Wrong position of children. Low position, breech, foot or mixed presentation complicate the birth of twins.
Postpartum complications. After the first birth (older twin), the uterus may begin to contract - this leads to placental abruption and a threat to the life of a younger brother or sister.
Massive blood loss. An overstretched uterus can contract poorly after the birth of children. For the mother, this is fraught with blood loss, uterine atony.
Complications for children
Among the risks for babies, doctors point to the following:
- Body weight less than normal by at least 10%. In most cases, the weight does not reach 2.5 kg;
- Developmental delay. The mother's body is not able to saturate two children at the same time with nutrients and oxygen. Therefore, twins are born small and immature;
- Unpreparedness for birth. Babies are born prematurely, often severely premature. Even if one baby is ready to meet his mother, then the chances are high that the second one will be less ready for this.
Due dates for multiple pregnancies
In most cases, pregnancy ends at 35-36 weeks.
The birth at 32-33 weeks is assessed as premature. Both or one of the babies may not be ready. The consequences are a lag in physical development, low body weight and height. This is an indication for a caesarean section.
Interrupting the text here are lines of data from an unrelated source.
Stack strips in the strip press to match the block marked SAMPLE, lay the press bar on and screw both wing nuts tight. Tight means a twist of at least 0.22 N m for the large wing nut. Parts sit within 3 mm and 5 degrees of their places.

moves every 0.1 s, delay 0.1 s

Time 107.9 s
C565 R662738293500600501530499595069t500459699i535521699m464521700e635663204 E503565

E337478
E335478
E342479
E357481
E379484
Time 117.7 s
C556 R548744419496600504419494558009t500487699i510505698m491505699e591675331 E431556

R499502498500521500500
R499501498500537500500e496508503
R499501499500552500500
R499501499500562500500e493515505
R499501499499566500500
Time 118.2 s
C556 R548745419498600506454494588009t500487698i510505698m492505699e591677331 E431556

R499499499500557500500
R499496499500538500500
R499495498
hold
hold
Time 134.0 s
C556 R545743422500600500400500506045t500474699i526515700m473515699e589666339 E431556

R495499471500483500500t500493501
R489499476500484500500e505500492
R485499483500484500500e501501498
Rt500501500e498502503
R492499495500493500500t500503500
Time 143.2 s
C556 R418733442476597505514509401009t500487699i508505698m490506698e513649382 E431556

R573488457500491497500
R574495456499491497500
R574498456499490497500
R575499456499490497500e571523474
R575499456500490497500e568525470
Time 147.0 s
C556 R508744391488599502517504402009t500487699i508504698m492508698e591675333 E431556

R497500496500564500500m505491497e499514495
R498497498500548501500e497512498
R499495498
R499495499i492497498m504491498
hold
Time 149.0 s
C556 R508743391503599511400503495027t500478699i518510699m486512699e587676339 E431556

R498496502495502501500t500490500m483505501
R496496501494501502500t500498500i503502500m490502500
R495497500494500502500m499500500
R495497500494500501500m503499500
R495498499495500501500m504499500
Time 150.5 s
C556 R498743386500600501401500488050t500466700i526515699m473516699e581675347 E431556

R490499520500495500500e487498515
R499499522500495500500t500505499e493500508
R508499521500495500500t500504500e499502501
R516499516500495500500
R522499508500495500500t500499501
At 35 weeks, it is advisable for the expectant mother to be hospitalized in the maternity hospital. From now on, a meeting with children can happen at any moment. At 36 weeks, independent childbirth is possible.
The appearance of children at 37 weeks is considered optimal. Usually around this time this happens. They are as ready for the event as possible: healthy, strong. Weigh less than single peers. In the absence of previously identified pathologies, everything proceeds without complications.
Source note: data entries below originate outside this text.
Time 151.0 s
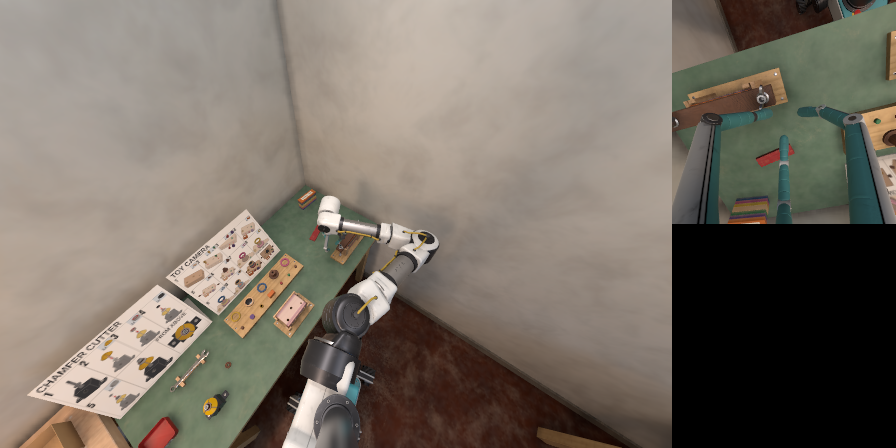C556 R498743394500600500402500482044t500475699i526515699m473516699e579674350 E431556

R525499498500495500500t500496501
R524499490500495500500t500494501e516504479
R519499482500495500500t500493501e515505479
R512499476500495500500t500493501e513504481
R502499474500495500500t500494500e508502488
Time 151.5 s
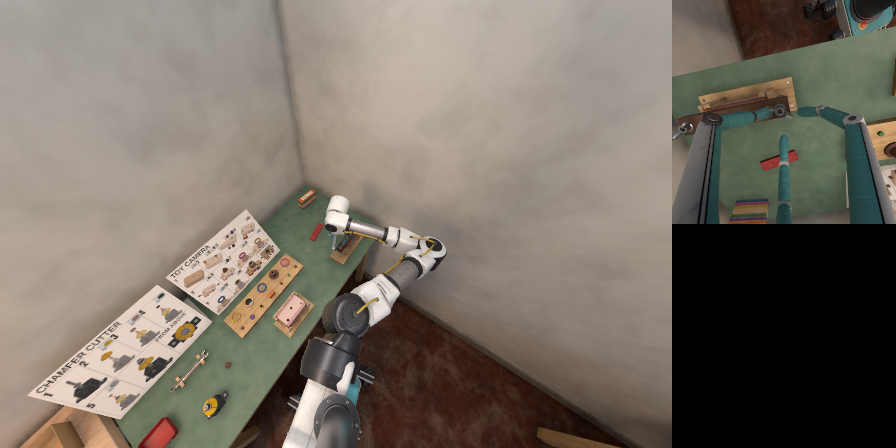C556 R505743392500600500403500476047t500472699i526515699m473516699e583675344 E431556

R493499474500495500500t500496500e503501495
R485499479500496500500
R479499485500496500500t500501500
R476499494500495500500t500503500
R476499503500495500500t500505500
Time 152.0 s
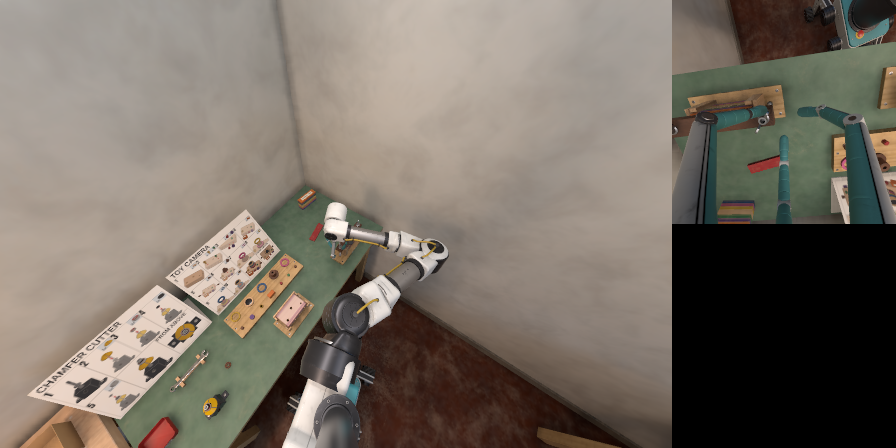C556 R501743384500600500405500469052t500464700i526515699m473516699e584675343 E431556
At 38 weeks, twins appear extremely rarely. This is the best outcome.
How to calculate the due date of twins
The reference point is the first day of your last period. Subtract 3 months from this day and add 7 days. Here is the expected day of delivery. This method is more suitable for women expecting one child.
It would be more correct for you to subtract 2-3 weeks from this date. If this is your second birth, twins may be born even earlier.
Duration of twin labor
The birth process includes 3 stages:
- Cervical dilation - from irregular contractions to full dilation;
- Expulsion of the fetus - from attempts to birth;
- Postpartum - from the appearance of the child to the release of the placenta.
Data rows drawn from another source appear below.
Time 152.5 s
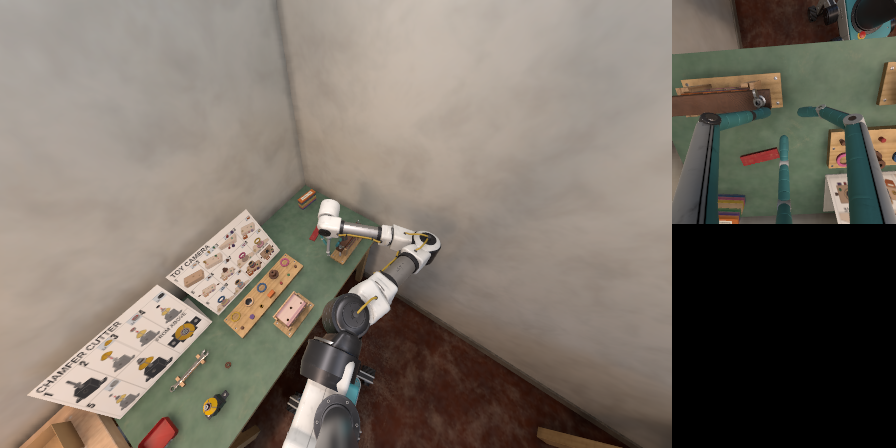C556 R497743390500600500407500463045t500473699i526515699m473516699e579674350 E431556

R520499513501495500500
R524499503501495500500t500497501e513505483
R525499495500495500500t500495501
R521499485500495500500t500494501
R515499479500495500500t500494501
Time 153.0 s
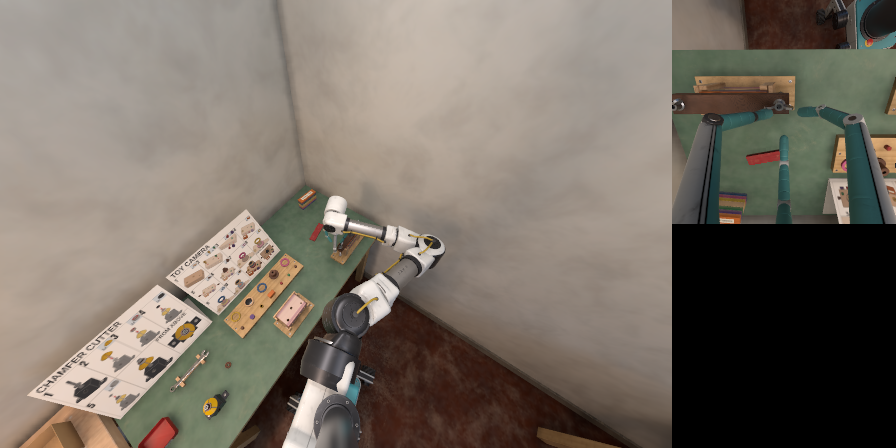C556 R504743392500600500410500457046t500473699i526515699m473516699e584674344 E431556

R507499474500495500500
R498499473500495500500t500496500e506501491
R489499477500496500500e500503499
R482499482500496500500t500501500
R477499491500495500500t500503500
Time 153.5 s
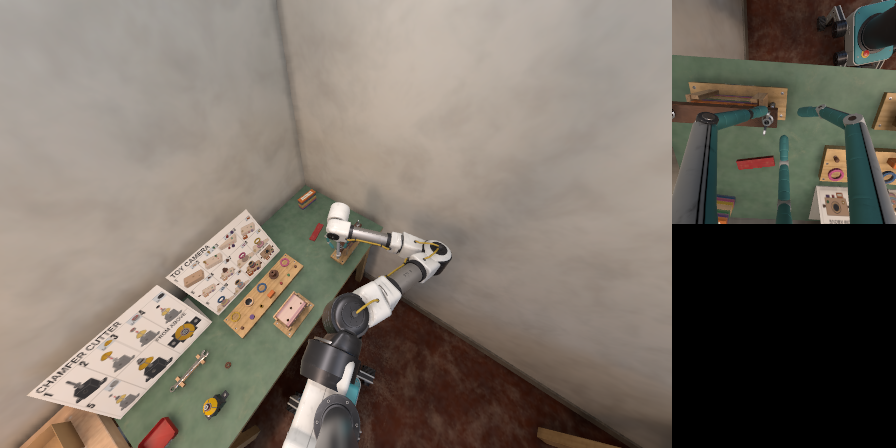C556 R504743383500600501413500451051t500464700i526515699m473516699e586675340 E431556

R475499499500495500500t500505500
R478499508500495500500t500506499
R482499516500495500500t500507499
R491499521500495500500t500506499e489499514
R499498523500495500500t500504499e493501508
The duration of these stages does not depend on the number of fruits. The state of health of their mother plays a role.
The duration of childbirth - the period of exile - is longer than with uniform gestation. This is due to the successive exit of the children. For most women, this step takes 15 minutes.
The kids go out one after another on average with an interval of 13.5 minutes.
Method of delivery in multiple pregnancy
Expecting twins is not a reason for operative delivery. With good health of them and their mother, easy bearing and no contraindications, the woman in labor can handle it herself. An important condition is the cephalic presentation of both children, the normal location of the placenta.
In case of complications, pathology of pregnancy, contraindications on the part of the mother or babies, surgical intervention is indicated.
Natural childbirth
First, the harbingers of an imminent meeting with babies come.
The stomach drops - mom breathes easier. With repeated births, the stomach drops shortly before an important event - in a couple of days, with a third it may not fall.
Liquid stool is the second harbinger. Substances are more actively released to start the contractile activity of the uterus. They also irritate the intestines.
Increased urge to the toilet "in a small way." The uterus presses on the bladder - urination becomes more frequent.
Decreased activity in children. The symptom is not typical for everyone.
Pain. The sacrum, lower back aches - twins can appear from day to day or even in the next few hours.
In first-born mothers, these signs are more pronounced.
Beginning of the birth process
It starts with contractions - this is how the uterus opens. They are accompanied by severe pain, regular and growing.
The birth process proceeds according to the standard scheme. Some stages are specific.